1) Dans le contexte de la « war on drugs », les territoires de la zone ouest ne représentent pas une cible  prioritaire pour les intérêts sécuritaires de l’Etat car ils sont éloignés de la zone névralgique du trafic de drogues, à savoir les zones sud et nord de la ville.Les milicienscontrôlent donc cette zone ouest, en marge mais stratégique pour leurs intérêts illicites puisque limitrophe avec la zone sud et nord. En effet, ils se rendent légitimes aux yeux de la population locale en prétendant contenir l’expansion du trafic de drogues vers la zone ouest. En parallèle, ils négocient avec les trafiquants pour tirer profit du commerce de drogues et assurer la permanence de ces derniers dans les favelas de la zone sud et de la zone nord.

1) In the context of the “war on drugs”, the western area territories are not a priority target for the state security interests as they are far from the southern and northern areas of the city which are the more sensitive drug trafficking areas. So, the militiamen control this western area that is on the edge but which is strategic for their illicit interests as it borders the southern and northern areas. As a matter of fact, they gain legitimacy in the eyes of the local residents by claiming to contain the expansion of drug trafficking toward the western area. At the same time, they negotiate with the drug traffickers to profit from the drug trade and ensure that there is an ongoing supply of drugs in the slums in the southern and northern areas.

2) Il y a environ dix ans, le gouvernement de l’État de Rio de Janeiro voulant éviter une possible expansion du trafic de drogues avait lui-même alimenté des rumeurs pour justifier un contrôle des miliciens dans la zone ouest. C’est pourquoi le mot « milices » était initialement utilisé par la presse afin d’éviter l’emploi des termes « escadrons de la mort » ou « justiciers » hérités de la dictature et à forte connotation négative. Il s’agissait, en effet, de présenter les  milices  comme un groupe de policiers issus de l'endroit et ayant la volonté de défendre leur quartier d’une menace extérieure matérialisée dans la figure du « trafiquant de drogues». C’est pourquoi Cesar Maia, le maire de la ville de Rio de Janeiro, utilisait à l’époque, le terme d’« auto-défense communautaire » quand il faisait référence à ces groupes. C’est suite à la prise d’otages et à la torture des journalistes du quotidien national O Dia en 2008 que l’Etat a reconnu les milices comme un groupe criminel, même s’il continue à les considérer comme un problème moins grave que celui des trafiquants.

2) About 10 years ago, the government of the state of Rio de Janeiro, wanting to prevent the possible expansion of drug trafficking, had itself fuelled rumours justifying control by militiamen in the western area. The reason the word “militia” was initially used by the press was to avoid the use of terms like “death squads” and “vigilantes”, inherited from the dictatorship and with highly negative connotations. This involved presenting the militias as a local policing group wanting to protect their neighbourhood from an outside threat in the figure of the “drug trafficker”. That is why the mayor of the city of Rio de Janeiro, Cesar Maia, used the term “community self-defence” when he referred to these groups at the time. It was after the hostage taking and torture of the O Dia reporters in 2008 that the State recognized the militias as a crime group, although it still considers them a less serious problem than drug traffickers.

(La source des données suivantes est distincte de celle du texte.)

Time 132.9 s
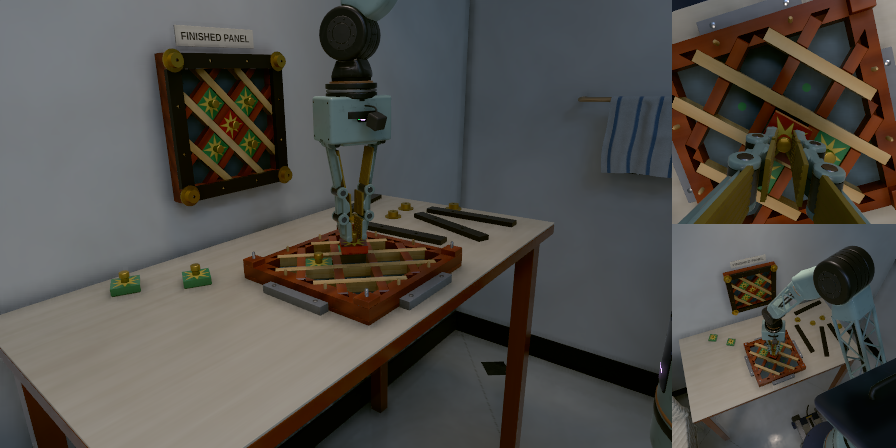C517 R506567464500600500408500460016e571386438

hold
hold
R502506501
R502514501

3) La logique culturelle de la « criminalisation de la pauvreté » : les miliciens sont majoritairement des agents de la sécurité publique tandis que les trafiquants de drogues sont généralement des habitants des favelas, pauvres et marginalisés (Misse, 1995). Les miliciens profitent donc d’un espace entre d’une part, le discours socialement construit sur la nécessité d'empêcher l’expansion du trafic ou de « reconquérir »[10] les territoires contrôlés par les trafiquants, et d’autre part, la répression policière soutenue par la majorité de la société brésilienne ainsi que par la presse à sensation qui assimilent toujours les territoires pauvres au crime.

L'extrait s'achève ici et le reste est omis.